In 2025, the value of goods traded internationally surpassed $32 trillion. Behind every shipment, product, and service contract lies a critical, often invisible infrastructure: conformity assessment. Without trusted systems to verify that products meet safety and performance standards, global commerce as we know it would be impossible.
The Problem of Duplicated Testing
Historically, exporters faced a costly and time-consuming challenge: even when a product had been thoroughly tested in its country of origin, importing countries often required repeat testing at their own approved laboratories. This duplication added cost, delay, and uncertainty to international supply chains.

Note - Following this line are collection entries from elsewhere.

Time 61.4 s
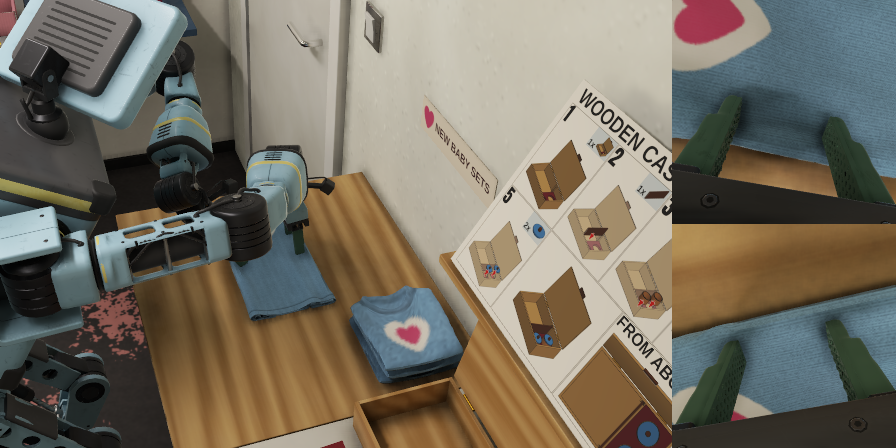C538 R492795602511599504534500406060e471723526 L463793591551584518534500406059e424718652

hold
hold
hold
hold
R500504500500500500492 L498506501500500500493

How Mutual Recognition Agreements Work
Mutual Recognition Agreements (MRAs) between accreditation bodies solve this problem. Under an MRA, Country A's accreditation body agrees that certificates issued by Country B's accreditation body — for laboratories, inspection bodies, and certification bodies — are equivalent to those issued domestically.

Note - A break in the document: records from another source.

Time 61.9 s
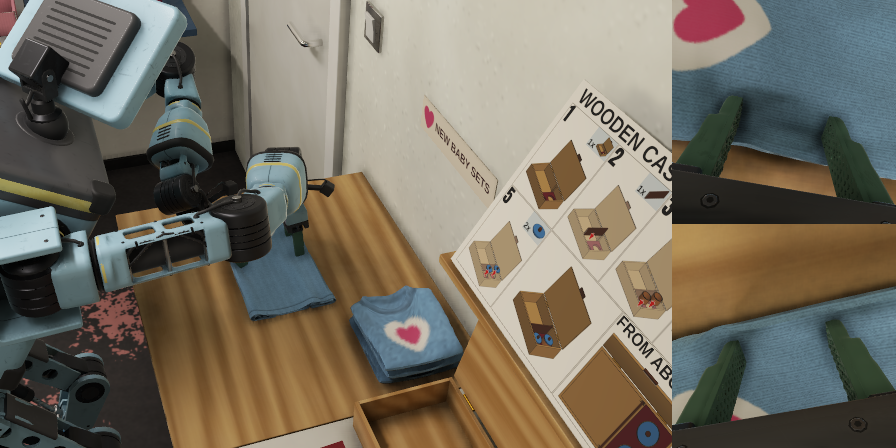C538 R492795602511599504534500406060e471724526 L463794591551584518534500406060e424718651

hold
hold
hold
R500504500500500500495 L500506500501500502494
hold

This means an ISO/IEC 17025-accredited laboratory in the UK can issue test reports that are accepted in all MRA partner countries without re-testing. The product can flow freely.
The Role of UKICB in MRAs
UKICB is a signatory to multiple bilateral and multilateral mutual recognition arrangements. Our accreditation programme meets the requirements of the International Laboratory Accreditation Cooperation (ILAC) and the International Accreditation Forum (IAF) multilateral arrangements, meaning UKICB certificates are accepted in over 100 countries.
Economic Impact
Research by the World Trade Organisation suggests that the elimination of duplicate testing through mutual recognition reduces trade costs by an average of 3-5% for manufactured goods. For small and medium enterprises, this can represent the difference between international competitiveness and market exclusion.